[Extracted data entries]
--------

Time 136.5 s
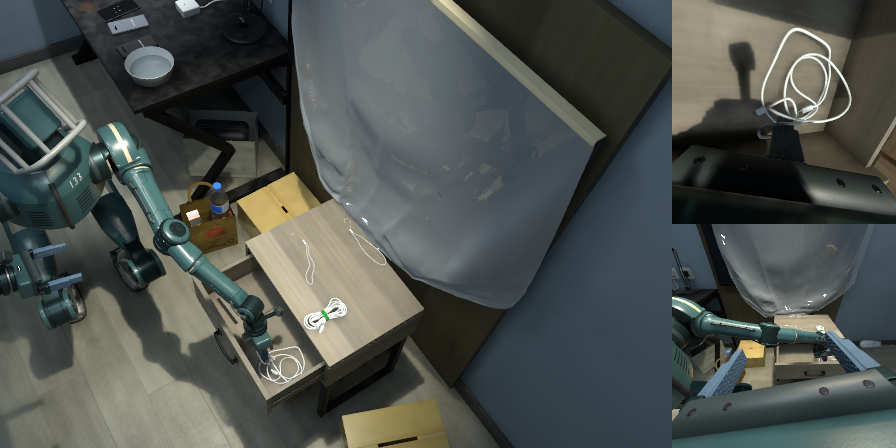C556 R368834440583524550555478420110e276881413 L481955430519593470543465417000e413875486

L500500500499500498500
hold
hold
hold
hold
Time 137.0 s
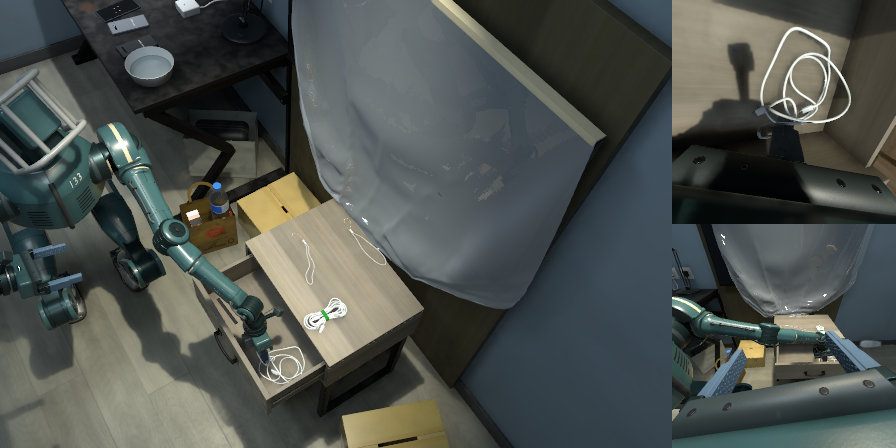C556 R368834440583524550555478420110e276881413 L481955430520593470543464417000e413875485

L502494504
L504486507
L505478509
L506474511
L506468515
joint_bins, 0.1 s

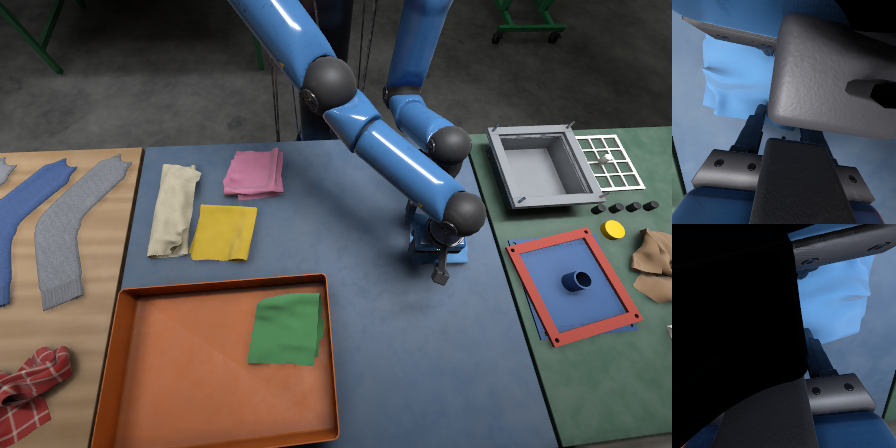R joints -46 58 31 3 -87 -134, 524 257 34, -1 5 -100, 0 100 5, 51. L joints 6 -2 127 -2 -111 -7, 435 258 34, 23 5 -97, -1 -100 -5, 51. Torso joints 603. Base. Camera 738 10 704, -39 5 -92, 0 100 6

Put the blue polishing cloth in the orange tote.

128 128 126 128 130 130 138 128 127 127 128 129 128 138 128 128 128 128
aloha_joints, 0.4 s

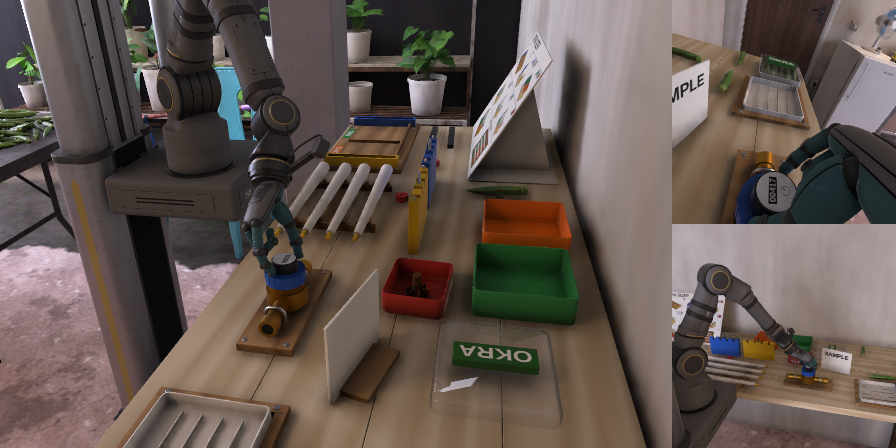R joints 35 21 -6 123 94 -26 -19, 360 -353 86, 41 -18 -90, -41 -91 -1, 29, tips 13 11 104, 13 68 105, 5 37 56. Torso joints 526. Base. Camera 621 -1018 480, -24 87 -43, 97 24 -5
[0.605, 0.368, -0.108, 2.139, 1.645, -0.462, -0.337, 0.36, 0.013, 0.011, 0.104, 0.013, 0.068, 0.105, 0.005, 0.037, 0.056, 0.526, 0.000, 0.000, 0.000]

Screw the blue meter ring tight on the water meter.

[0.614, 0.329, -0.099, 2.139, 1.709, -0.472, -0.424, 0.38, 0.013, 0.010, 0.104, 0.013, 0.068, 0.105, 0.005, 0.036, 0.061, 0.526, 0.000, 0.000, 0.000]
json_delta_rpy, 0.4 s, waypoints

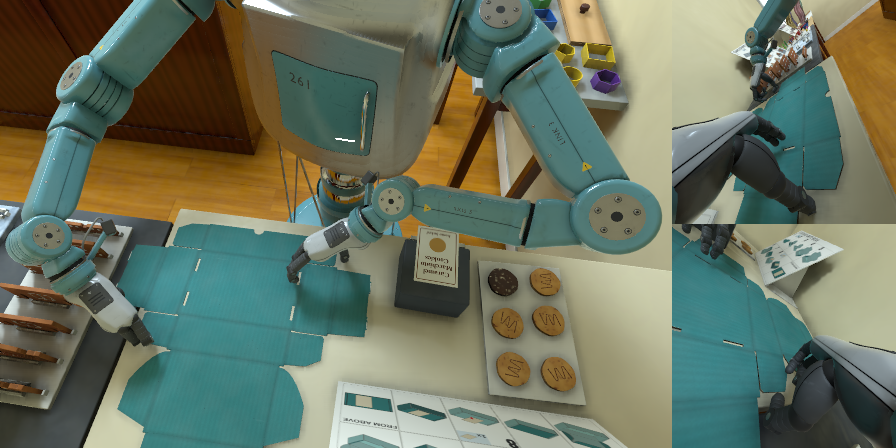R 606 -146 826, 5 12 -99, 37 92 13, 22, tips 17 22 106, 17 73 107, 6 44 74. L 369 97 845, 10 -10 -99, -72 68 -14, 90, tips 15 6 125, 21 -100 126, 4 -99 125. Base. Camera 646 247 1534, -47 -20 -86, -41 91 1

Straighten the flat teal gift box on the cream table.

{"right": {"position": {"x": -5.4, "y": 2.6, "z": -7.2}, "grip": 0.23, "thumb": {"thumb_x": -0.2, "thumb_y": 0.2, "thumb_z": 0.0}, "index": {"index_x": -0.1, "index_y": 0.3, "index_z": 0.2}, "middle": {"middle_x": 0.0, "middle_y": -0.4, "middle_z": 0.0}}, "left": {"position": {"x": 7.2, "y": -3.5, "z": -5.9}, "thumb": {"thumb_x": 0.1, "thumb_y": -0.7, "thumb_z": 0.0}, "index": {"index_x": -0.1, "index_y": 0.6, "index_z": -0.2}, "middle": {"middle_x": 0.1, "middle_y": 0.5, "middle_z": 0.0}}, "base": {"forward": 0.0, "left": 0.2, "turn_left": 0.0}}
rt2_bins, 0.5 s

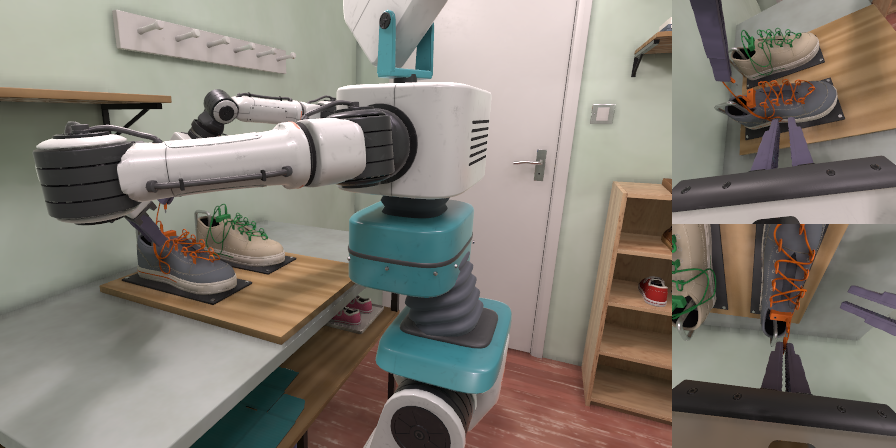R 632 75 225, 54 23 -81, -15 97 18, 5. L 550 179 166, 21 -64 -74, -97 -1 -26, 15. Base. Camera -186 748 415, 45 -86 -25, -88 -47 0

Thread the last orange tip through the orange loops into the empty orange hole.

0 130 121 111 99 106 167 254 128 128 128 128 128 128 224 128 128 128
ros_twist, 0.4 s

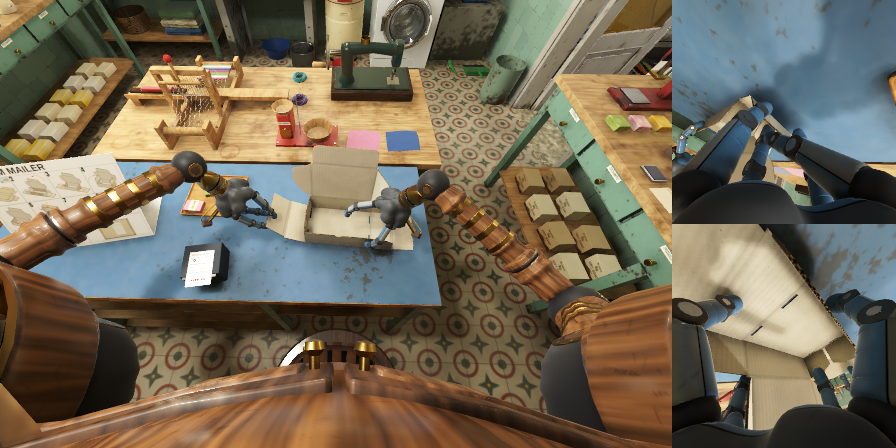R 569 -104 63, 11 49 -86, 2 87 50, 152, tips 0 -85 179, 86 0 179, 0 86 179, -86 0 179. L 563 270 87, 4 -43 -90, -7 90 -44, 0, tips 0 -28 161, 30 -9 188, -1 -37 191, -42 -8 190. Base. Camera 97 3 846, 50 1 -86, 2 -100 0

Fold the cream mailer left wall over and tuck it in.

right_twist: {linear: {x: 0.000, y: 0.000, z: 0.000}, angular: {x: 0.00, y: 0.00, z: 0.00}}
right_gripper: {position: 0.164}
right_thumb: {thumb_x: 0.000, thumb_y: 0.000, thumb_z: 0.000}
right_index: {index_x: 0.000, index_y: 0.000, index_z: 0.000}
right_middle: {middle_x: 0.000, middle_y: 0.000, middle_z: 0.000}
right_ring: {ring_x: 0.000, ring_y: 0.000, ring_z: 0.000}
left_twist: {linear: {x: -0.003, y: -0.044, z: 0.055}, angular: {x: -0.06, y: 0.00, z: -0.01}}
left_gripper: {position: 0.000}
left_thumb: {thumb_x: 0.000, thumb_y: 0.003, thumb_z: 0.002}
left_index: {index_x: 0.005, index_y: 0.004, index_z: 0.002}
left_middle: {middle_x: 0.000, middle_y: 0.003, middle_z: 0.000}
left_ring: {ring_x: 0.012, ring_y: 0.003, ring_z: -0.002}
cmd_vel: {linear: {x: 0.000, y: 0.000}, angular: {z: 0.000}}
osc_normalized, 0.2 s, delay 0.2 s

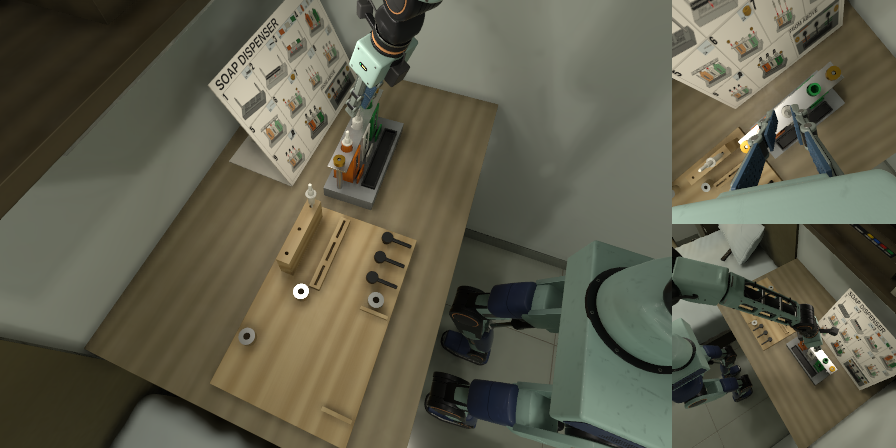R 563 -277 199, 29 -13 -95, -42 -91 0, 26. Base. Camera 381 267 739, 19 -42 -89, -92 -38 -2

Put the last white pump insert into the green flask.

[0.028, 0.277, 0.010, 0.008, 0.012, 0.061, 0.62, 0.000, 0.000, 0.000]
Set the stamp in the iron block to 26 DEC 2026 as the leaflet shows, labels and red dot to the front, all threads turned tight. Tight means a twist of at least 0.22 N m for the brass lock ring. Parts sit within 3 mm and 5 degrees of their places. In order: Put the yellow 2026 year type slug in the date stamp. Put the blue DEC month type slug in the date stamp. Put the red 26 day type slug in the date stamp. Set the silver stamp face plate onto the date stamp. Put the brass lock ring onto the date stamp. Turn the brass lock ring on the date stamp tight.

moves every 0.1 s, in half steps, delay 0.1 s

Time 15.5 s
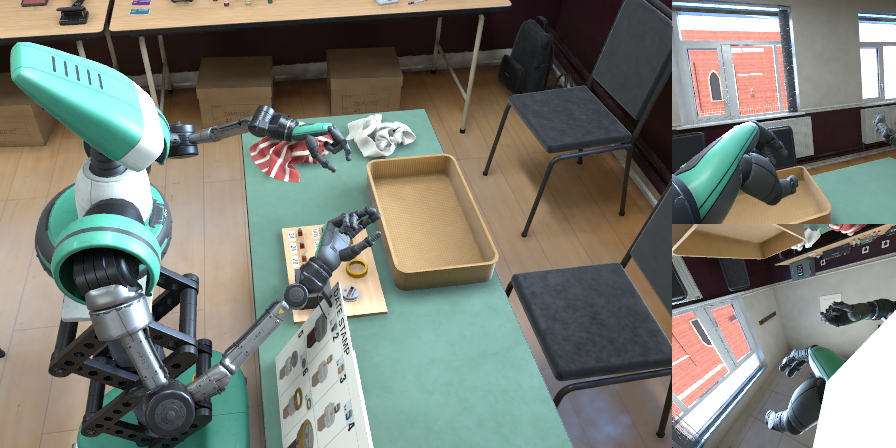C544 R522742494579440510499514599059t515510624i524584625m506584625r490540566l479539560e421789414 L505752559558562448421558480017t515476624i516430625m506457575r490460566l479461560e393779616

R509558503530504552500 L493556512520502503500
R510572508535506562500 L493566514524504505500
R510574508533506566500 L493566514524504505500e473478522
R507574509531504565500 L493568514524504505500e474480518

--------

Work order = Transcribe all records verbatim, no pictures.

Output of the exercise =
Time 136.5 s
C556 R368834440583524550555478420110e276881413 L481955430519593470543465417000e413875486

L500500500499500498500
hold
hold
hold
hold
Time 137.0 s
C556 R368834440583524550555478420110e276881413 L481955430520593470543464417000e413875485

L502494504
L504486507
L505478509
L506474511
L506468515
joint_bins, 0.1 s

R joints -46 58 31 3 -87 -134, 524 257 34, -1 5 -100, 0 100 5, 51. L joints 6 -2 127 -2 -111 -7, 435 258 34, 23 5 -97, -1 -100 -5, 51. Torso joints 603. Base. Camera 738 10 704, -39 5 -92, 0 100 6

Put the blue polishing cloth in the orange tote.

128 128 126 128 130 130 138 128 127 127 128 129 128 138 128 128 128 128
aloha_joints, 0.4 s

R joints 35 21 -6 123 94 -26 -19, 360 -353 86, 41 -18 -90, -41 -91 -1, 29, tips 13 11 104, 13 68 105, 5 37 56. Torso joints 526. Base. Camera 621 -1018 480, -24 87 -43, 97 24 -5
[0.605, 0.368, -0.108, 2.139, 1.645, -0.462, -0.337, 0.36, 0.013, 0.011, 0.104, 0.013, 0.068, 0.105, 0.005, 0.037, 0.056, 0.526, 0.000, 0.000, 0.000]

Screw the blue meter ring tight on the water meter.

[0.614, 0.329, -0.099, 2.139, 1.709, -0.472, -0.424, 0.38, 0.013, 0.010, 0.104, 0.013, 0.068, 0.105, 0.005, 0.036, 0.061, 0.526, 0.000, 0.000, 0.000]
json_delta_rpy, 0.4 s, waypoints

R 606 -146 826, 5 12 -99, 37 92 13, 22, tips 17 22 106, 17 73 107, 6 44 74. L 369 97 845, 10 -10 -99, -72 68 -14, 90, tips 15 6 125, 21 -100 126, 4 -99 125. Base. Camera 646 247 1534, -47 -20 -86, -41 91 1

Straighten the flat teal gift box on the cream table.

{"right": {"position": {"x": -5.4, "y": 2.6, "z": -7.2}, "grip": 0.23, "thumb": {"thumb_x": -0.2, "thumb_y": 0.2, "thumb_z": 0.0}, "index": {"index_x": -0.1, "index_y": 0.3, "index_z": 0.2}, "middle": {"middle_x": 0.0, "middle_y": -0.4, "middle_z": 0.0}}, "left": {"position": {"x": 7.2, "y": -3.5, "z": -5.9}, "thumb": {"thumb_x": 0.1, "thumb_y": -0.7, "thumb_z": 0.0}, "index": {"index_x": -0.1, "index_y": 0.6, "index_z": -0.2}, "middle": {"middle_x": 0.1, "middle_y": 0.5, "middle_z": 0.0}}, "base": {"forward": 0.0, "left": 0.2, "turn_left": 0.0}}
rt2_bins, 0.5 s

R 632 75 225, 54 23 -81, -15 97 18, 5. L 550 179 166, 21 -64 -74, -97 -1 -26, 15. Base. Camera -186 748 415, 45 -86 -25, -88 -47 0

Thread the last orange tip through the orange loops into the empty orange hole.

0 130 121 111 99 106 167 254 128 128 128 128 128 128 224 128 128 128
ros_twist, 0.4 s

R 569 -104 63, 11 49 -86, 2 87 50, 152, tips 0 -85 179, 86 0 179, 0 86 179, -86 0 179. L 563 270 87, 4 -43 -90, -7 90 -44, 0, tips 0 -28 161, 30 -9 188, -1 -37 191, -42 -8 190. Base. Camera 97 3 846, 50 1 -86, 2 -100 0

Fold the cream mailer left wall over and tuck it in.

right_twist: {linear: {x: 0.000, y: 0.000, z: 0.000}, angular: {x: 0.00, y: 0.00, z: 0.00}}
right_gripper: {position: 0.164}
right_thumb: {thumb_x: 0.000, thumb_y: 0.000, thumb_z: 0.000}
right_index: {index_x: 0.000, index_y: 0.000, index_z: 0.000}
right_middle: {middle_x: 0.000, middle_y: 0.000, middle_z: 0.000}
right_ring: {ring_x: 0.000, ring_y: 0.000, ring_z: 0.000}
left_twist: {linear: {x: -0.003, y: -0.044, z: 0.055}, angular: {x: -0.06, y: 0.00, z: -0.01}}
left_gripper: {position: 0.000}
left_thumb: {thumb_x: 0.000, thumb_y: 0.003, thumb_z: 0.002}
left_index: {index_x: 0.005, index_y: 0.004, index_z: 0.002}
left_middle: {middle_x: 0.000, middle_y: 0.003, middle_z: 0.000}
left_ring: {ring_x: 0.012, ring_y: 0.003, ring_z: -0.002}
cmd_vel: {linear: {x: 0.000, y: 0.000}, angular: {z: 0.000}}
osc_normalized, 0.2 s, delay 0.2 s

R 563 -277 199, 29 -13 -95, -42 -91 0, 26. Base. Camera 381 267 739, 19 -42 -89, -92 -38 -2

Put the last white pump insert into the green flask.

[0.028, 0.277, 0.010, 0.008, 0.012, 0.061, 0.62, 0.000, 0.000, 0.000]
Set the stamp in the iron block to 26 DEC 2026 as the leaflet shows, labels and red dot to the front, all threads turned tight. Tight means a twist of at least 0.22 N m for the brass lock ring. Parts sit within 3 mm and 5 degrees of their places. In order: Put the yellow 2026 year type slug in the date stamp. Put the blue DEC month type slug in the date stamp. Put the red 26 day type slug in the date stamp. Set the silver stamp face plate onto the date stamp. Put the brass lock ring onto the date stamp. Turn the brass lock ring on the date stamp tight.

moves every 0.1 s, in half steps, delay 0.1 s

Time 15.5 s
C544 R522742494579440510499514599059t515510624i524584625m506584625r490540566l479539560e421789414 L505752559558562448421558480017t515476624i516430625m506457575r490460566l479461560e393779616

R509558503530504552500 L493556512520502503500
R510572508535506562500 L493566514524504505500
R510574508533506566500 L493566514524504505500e473478522
R507574509531504565500 L493568514524504505500e474480518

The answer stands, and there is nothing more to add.